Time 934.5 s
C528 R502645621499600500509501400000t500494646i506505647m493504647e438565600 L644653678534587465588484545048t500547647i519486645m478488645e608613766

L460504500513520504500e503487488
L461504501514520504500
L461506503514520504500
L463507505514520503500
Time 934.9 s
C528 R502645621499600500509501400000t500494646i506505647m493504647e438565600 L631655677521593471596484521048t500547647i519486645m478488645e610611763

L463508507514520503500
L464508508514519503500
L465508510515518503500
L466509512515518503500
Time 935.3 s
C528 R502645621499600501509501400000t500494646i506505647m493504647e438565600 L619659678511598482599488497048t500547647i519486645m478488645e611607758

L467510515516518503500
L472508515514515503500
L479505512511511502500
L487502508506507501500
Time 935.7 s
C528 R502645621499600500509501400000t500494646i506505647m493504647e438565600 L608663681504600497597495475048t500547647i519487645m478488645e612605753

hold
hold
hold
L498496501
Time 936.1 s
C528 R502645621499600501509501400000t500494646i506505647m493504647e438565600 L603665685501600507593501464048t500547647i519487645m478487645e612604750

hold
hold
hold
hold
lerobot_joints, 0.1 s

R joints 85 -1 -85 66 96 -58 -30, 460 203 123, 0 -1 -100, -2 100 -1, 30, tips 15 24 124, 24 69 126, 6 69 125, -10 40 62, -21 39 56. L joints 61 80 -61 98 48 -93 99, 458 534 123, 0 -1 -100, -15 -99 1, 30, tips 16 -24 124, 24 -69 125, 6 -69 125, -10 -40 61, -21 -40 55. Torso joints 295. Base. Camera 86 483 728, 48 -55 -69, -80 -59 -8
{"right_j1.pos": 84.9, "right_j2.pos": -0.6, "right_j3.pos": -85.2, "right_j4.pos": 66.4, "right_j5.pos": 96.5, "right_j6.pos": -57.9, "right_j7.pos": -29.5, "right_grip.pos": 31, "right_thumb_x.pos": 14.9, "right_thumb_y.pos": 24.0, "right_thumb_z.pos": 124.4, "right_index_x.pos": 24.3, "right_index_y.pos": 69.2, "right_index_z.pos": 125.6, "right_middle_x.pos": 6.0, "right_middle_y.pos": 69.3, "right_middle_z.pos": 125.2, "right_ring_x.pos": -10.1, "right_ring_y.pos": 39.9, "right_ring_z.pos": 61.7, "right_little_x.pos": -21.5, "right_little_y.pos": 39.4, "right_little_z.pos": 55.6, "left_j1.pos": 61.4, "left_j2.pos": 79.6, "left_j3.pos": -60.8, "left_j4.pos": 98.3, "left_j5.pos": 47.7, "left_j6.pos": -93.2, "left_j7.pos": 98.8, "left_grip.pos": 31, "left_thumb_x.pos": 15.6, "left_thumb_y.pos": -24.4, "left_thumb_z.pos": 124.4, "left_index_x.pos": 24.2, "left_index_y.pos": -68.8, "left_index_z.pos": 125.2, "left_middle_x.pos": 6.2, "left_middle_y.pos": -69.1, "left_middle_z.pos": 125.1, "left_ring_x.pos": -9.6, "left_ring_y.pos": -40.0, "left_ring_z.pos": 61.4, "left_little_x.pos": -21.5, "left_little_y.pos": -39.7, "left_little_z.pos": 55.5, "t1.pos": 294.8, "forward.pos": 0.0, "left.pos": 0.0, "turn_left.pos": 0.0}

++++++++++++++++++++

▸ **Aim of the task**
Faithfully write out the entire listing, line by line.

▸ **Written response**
Time 934.5 s
C528 R502645621499600500509501400000t500494646i506505647m493504647e438565600 L644653678534587465588484545048t500547647i519486645m478488645e608613766

L460504500513520504500e503487488
L461504501514520504500
L461506503514520504500
L463507505514520503500
Time 934.9 s
C528 R502645621499600500509501400000t500494646i506505647m493504647e438565600 L631655677521593471596484521048t500547647i519486645m478488645e610611763

L463508507514520503500
L464508508514519503500
L465508510515518503500
L466509512515518503500
Time 935.3 s
C528 R502645621499600501509501400000t500494646i506505647m493504647e438565600 L619659678511598482599488497048t500547647i519486645m478488645e611607758

L467510515516518503500
L472508515514515503500
L479505512511511502500
L487502508506507501500
Time 935.7 s
C528 R502645621499600500509501400000t500494646i506505647m493504647e438565600 L608663681504600497597495475048t500547647i519487645m478488645e612605753

hold
hold
hold
L498496501
Time 936.1 s
C528 R502645621499600501509501400000t500494646i506505647m493504647e438565600 L603665685501600507593501464048t500547647i519487645m478487645e612604750

hold
hold
hold
hold
lerobot_joints, 0.1 s

R joints 85 -1 -85 66 96 -58 -30, 460 203 123, 0 -1 -100, -2 100 -1, 30, tips 15 24 124, 24 69 126, 6 69 125, -10 40 62, -21 39 56. L joints 61 80 -61 98 48 -93 99, 458 534 123, 0 -1 -100, -15 -99 1, 30, tips 16 -24 124, 24 -69 125, 6 -69 125, -10 -40 61, -21 -40 55. Torso joints 295. Base. Camera 86 483 728, 48 -55 -69, -80 -59 -8
{"right_j1.pos": 84.9, "right_j2.pos": -0.6, "right_j3.pos": -85.2, "right_j4.pos": 66.4, "right_j5.pos": 96.5, "right_j6.pos": -57.9, "right_j7.pos": -29.5, "right_grip.pos": 31, "right_thumb_x.pos": 14.9, "right_thumb_y.pos": 24.0, "right_thumb_z.pos": 124.4, "right_index_x.pos": 24.3, "right_index_y.pos": 69.2, "right_index_z.pos": 125.6, "right_middle_x.pos": 6.0, "right_middle_y.pos": 69.3, "right_middle_z.pos": 125.2, "right_ring_x.pos": -10.1, "right_ring_y.pos": 39.9, "right_ring_z.pos": 61.7, "right_little_x.pos": -21.5, "right_little_y.pos": 39.4, "right_little_z.pos": 55.6, "left_j1.pos": 61.4, "left_j2.pos": 79.6, "left_j3.pos": -60.8, "left_j4.pos": 98.3, "left_j5.pos": 47.7, "left_j6.pos": -93.2, "left_j7.pos": 98.8, "left_grip.pos": 31, "left_thumb_x.pos": 15.6, "left_thumb_y.pos": -24.4, "left_thumb_z.pos": 124.4, "left_index_x.pos": 24.2, "left_index_y.pos": -68.8, "left_index_z.pos": 125.2, "left_middle_x.pos": 6.2, "left_middle_y.pos": -69.1, "left_middle_z.pos": 125.1, "left_ring_x.pos": -9.6, "left_ring_y.pos": -40.0, "left_ring_z.pos": 61.4, "left_little_x.pos": -21.5, "left_little_y.pos": -39.7, "left_little_z.pos": 55.5, "t1.pos": 294.8, "forward.pos": 0.0, "left.pos": 0.0, "turn_left.pos": 0.0}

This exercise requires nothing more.